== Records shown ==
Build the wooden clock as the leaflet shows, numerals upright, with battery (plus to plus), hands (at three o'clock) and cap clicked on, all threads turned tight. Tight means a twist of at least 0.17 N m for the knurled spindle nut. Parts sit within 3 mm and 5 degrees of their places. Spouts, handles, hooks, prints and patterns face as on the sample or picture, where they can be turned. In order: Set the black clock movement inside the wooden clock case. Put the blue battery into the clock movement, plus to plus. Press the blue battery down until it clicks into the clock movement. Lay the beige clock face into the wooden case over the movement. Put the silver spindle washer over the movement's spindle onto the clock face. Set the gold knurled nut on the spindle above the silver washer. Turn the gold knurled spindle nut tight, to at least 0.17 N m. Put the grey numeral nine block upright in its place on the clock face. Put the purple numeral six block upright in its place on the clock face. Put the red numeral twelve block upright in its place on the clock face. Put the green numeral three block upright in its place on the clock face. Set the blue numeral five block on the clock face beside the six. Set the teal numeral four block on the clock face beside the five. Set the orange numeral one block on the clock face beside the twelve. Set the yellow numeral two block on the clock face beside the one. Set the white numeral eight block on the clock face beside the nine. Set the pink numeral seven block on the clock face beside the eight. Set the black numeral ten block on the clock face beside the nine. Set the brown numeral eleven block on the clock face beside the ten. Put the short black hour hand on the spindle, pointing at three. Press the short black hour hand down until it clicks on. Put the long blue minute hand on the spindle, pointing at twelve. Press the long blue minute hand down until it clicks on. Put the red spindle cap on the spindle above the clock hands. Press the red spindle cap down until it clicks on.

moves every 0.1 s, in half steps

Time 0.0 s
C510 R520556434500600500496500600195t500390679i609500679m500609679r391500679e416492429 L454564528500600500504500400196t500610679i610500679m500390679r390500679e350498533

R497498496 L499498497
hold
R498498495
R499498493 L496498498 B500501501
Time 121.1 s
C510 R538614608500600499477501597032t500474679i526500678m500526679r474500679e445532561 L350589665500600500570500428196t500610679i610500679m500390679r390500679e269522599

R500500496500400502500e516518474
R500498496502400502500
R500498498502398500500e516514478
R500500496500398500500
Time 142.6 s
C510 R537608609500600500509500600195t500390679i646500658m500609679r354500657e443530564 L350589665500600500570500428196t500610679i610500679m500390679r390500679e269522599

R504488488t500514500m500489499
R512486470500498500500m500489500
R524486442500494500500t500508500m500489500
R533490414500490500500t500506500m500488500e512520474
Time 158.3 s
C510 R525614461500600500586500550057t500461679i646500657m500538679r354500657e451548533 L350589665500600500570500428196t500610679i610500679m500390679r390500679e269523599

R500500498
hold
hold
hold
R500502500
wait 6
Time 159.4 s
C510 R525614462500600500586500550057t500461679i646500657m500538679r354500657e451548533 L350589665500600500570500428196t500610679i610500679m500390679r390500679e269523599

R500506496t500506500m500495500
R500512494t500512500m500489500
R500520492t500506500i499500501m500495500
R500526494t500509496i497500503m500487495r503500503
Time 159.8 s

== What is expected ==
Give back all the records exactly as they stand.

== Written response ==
Build the wooden clock as the leaflet shows, numerals upright, with battery (plus to plus), hands (at three o'clock) and cap clicked on, all threads turned tight. Tight means a twist of at least 0.17 N m for the knurled spindle nut. Parts sit within 3 mm and 5 degrees of their places. Spouts, handles, hooks, prints and patterns face as on the sample or picture, where they can be turned. In order: Set the black clock movement inside the wooden clock case. Put the blue battery into the clock movement, plus to plus. Press the blue battery down until it clicks into the clock movement. Lay the beige clock face into the wooden case over the movement. Put the silver spindle washer over the movement's spindle onto the clock face. Set the gold knurled nut on the spindle above the silver washer. Turn the gold knurled spindle nut tight, to at least 0.17 N m. Put the grey numeral nine block upright in its place on the clock face. Put the purple numeral six block upright in its place on the clock face. Put the red numeral twelve block upright in its place on the clock face. Put the green numeral three block upright in its place on the clock face. Set the blue numeral five block on the clock face beside the six. Set the teal numeral four block on the clock face beside the five. Set the orange numeral one block on the clock face beside the twelve. Set the yellow numeral two block on the clock face beside the one. Set the white numeral eight block on the clock face beside the nine. Set the pink numeral seven block on the clock face beside the eight. Set the black numeral ten block on the clock face beside the nine. Set the brown numeral eleven block on the clock face beside the ten. Put the short black hour hand on the spindle, pointing at three. Press the short black hour hand down until it clicks on. Put the long blue minute hand on the spindle, pointing at twelve. Press the long blue minute hand down until it clicks on. Put the red spindle cap on the spindle above the clock hands. Press the red spindle cap down until it clicks on.

moves every 0.1 s, in half steps

Time 0.0 s
C510 R520556434500600500496500600195t500390679i609500679m500609679r391500679e416492429 L454564528500600500504500400196t500610679i610500679m500390679r390500679e350498533

R497498496 L499498497
hold
R498498495
R499498493 L496498498 B500501501
Time 121.1 s
C510 R538614608500600499477501597032t500474679i526500678m500526679r474500679e445532561 L350589665500600500570500428196t500610679i610500679m500390679r390500679e269522599

R500500496500400502500e516518474
R500498496502400502500
R500498498502398500500e516514478
R500500496500398500500
Time 142.6 s
C510 R537608609500600500509500600195t500390679i646500658m500609679r354500657e443530564 L350589665500600500570500428196t500610679i610500679m500390679r390500679e269522599

R504488488t500514500m500489499
R512486470500498500500m500489500
R524486442500494500500t500508500m500489500
R533490414500490500500t500506500m500488500e512520474
Time 158.3 s
C510 R525614461500600500586500550057t500461679i646500657m500538679r354500657e451548533 L350589665500600500570500428196t500610679i610500679m500390679r390500679e269523599

R500500498
hold
hold
hold
R500502500
wait 6
Time 159.4 s
C510 R525614462500600500586500550057t500461679i646500657m500538679r354500657e451548533 L350589665500600500570500428196t500610679i610500679m500390679r390500679e269523599

R500506496t500506500m500495500
R500512494t500512500m500489500
R500520492t500506500i499500501m500495500
R500526494t500509496i497500503m500487495r503500503
Time 159.8 s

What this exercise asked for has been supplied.